I may not choose the path I go unseen,
nor pick the brightest flowers from byways.
But I may choose how I will go and be,
Deciding hope and faith will mark my days

The stories and poems are finely polished and of high quality. In a less cynical time some of them might have been chosen as selections for standard text books of adolescent literature  to help young people, at a difficult time of life, better understand the consequences of petty cruelties. But the subject matter and story content is not age limited. The stories are for all who seek beauty and love in a painful world, and the rose of God and goodness among the thorns.

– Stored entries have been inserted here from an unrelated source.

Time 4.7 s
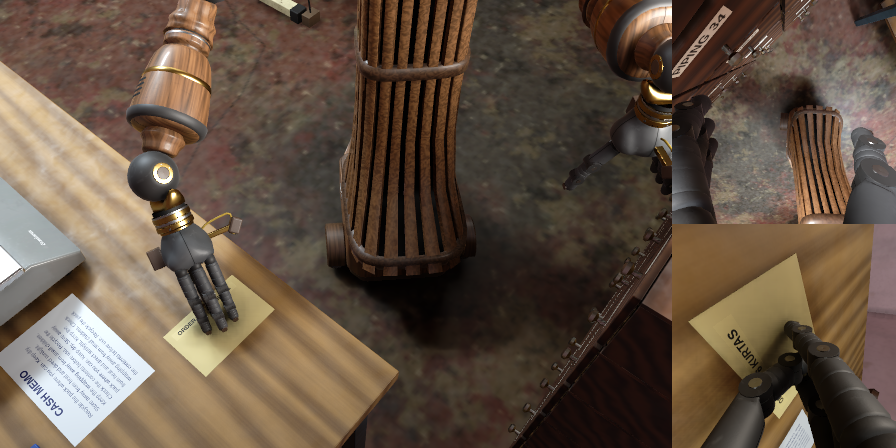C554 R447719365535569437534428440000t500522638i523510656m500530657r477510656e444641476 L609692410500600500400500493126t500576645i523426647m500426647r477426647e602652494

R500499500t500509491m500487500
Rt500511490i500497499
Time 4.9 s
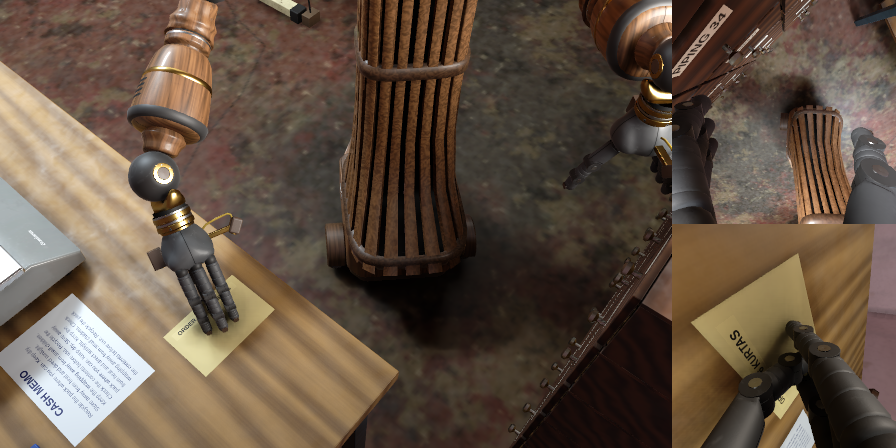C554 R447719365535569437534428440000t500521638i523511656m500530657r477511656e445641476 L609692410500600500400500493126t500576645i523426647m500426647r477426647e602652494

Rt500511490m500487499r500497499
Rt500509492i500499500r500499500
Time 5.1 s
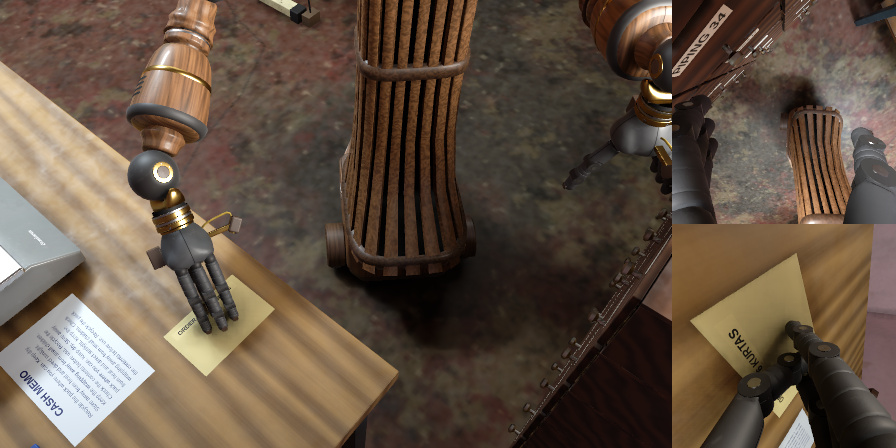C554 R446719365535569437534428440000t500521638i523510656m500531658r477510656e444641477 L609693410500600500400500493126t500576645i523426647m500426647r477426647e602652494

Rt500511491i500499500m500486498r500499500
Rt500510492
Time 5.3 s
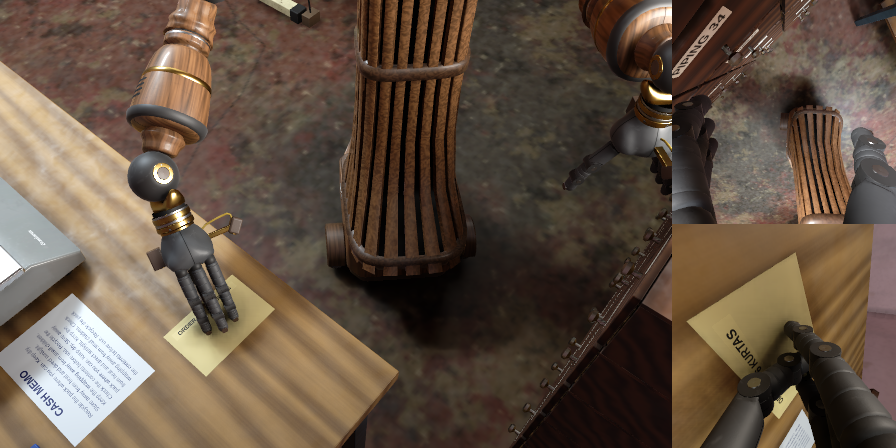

This reviewer has read the book twice, both times with pleasure. I continue to visit the poems. It is a book to be read softly, I would suggest one story at a time. This book is a jewel that has not yet found its audience.  I believe that those who find it will be amply rewarded.


William Schuh and his wife, Chen, live in Mandan ND, where they raised three children. William is a senior hydrologist and soil scientist for the North Dakota State Water Commission, where he has been employed for 26 years. He has authored or coauthored a number of research journal papers and state reports on a wide range of topics related to agriculture and ground-water resources. He has also served as an advocate and lobbyist for parental rights in education, and the sanctity of human life, and has authored several testimonies, reports and articles in relation to these issues.